TravelPlanner: A Benchmark for Real-World Planning with Language Agents

Jian Xie,Kai Zhang,Jiangjie Chen,Tinghui Zhu,Renze Lou,Yuandong Tian,Yanghua Xiao,Yu Su
2024-10-23
Abstract:Planning has been part of the core pursuit for artificial intelligence since its conception, but earlier AI agents mostly focused on constrained settings because many of the cognitive substrates necessary for human-level planning have been lacking. Recently, language agents powered by large language models (LLMs) have shown interesting capabilities such as tool use and reasoning. Are these language agents capable of planning in more complex settings that are out of the reach of prior AI agents?
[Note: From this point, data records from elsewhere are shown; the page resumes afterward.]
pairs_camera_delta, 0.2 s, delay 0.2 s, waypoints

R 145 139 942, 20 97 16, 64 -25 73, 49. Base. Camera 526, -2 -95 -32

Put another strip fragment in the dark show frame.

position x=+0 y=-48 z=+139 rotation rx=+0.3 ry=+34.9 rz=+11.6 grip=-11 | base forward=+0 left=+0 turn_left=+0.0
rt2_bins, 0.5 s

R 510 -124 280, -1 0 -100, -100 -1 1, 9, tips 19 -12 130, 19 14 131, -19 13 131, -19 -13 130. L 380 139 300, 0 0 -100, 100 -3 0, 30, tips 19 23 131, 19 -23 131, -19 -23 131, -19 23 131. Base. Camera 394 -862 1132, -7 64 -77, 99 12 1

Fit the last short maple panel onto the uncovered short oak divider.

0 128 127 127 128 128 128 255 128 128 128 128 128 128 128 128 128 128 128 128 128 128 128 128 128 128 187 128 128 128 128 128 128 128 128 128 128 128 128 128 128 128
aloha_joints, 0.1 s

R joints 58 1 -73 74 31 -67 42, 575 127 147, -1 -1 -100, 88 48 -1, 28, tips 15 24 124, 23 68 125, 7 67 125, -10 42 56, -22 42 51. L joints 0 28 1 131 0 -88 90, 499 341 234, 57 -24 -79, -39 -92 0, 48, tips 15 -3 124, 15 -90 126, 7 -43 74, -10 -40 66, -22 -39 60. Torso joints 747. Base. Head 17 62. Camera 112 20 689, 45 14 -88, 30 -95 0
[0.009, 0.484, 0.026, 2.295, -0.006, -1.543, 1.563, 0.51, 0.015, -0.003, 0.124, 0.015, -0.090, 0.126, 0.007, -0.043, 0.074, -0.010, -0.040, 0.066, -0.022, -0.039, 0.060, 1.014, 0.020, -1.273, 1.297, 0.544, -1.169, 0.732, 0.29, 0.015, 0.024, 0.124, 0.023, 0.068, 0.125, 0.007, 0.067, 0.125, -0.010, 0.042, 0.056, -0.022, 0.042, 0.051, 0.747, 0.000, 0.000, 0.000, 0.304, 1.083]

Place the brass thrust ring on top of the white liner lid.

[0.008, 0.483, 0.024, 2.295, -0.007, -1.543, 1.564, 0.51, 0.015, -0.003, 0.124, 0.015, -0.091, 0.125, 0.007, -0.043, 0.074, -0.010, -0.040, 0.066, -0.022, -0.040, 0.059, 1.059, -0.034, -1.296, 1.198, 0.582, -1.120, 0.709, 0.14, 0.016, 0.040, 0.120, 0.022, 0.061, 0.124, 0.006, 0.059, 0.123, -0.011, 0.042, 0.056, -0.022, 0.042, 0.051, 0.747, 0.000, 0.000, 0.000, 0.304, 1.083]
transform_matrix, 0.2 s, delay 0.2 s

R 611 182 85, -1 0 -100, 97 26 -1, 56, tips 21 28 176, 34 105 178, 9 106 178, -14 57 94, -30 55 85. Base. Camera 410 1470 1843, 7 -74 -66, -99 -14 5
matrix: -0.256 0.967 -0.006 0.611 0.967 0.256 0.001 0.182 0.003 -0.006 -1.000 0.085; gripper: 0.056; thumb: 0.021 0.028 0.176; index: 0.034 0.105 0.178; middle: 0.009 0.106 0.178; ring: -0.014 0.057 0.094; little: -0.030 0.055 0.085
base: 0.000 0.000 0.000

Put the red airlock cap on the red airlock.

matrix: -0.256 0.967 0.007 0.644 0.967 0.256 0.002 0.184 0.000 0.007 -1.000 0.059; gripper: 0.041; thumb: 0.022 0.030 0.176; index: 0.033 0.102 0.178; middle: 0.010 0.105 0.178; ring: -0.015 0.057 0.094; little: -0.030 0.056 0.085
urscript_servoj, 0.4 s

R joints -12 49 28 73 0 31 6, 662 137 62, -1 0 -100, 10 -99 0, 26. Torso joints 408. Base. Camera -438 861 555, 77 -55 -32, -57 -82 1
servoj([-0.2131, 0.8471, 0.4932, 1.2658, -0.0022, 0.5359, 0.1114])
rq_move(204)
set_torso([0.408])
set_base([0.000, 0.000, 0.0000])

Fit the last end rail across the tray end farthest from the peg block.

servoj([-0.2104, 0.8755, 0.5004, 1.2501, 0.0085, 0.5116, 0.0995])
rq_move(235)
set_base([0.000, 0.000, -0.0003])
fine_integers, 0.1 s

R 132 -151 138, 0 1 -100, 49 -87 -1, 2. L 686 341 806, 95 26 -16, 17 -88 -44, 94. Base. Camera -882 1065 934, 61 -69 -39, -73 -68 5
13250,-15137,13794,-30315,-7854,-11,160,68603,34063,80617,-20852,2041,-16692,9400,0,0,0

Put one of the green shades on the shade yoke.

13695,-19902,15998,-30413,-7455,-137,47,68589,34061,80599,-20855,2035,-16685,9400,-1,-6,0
To advance this investigation, we propose TravelPlanner, a new planning benchmark that focuses on travel planning, a common real-world planning scenario. It provides a rich sandbox environment, various tools for accessing nearly four million data records, and 1,225 meticulously curated planning intents and reference plans. Comprehensive evaluations show that the current language agents are not yet capable of handling such complex planning tasks-even GPT-4 only achieves a success rate of 0.6%. Language agents struggle to stay on task, use the right tools to collect information, or keep track of multiple constraints. However, we note that the mere possibility for language agents to tackle such a complex problem is in itself non-trivial progress. TravelPlanner provides a challenging yet meaningful testbed for future language agents.
Computation and Language
What problem does this paper attempt to address?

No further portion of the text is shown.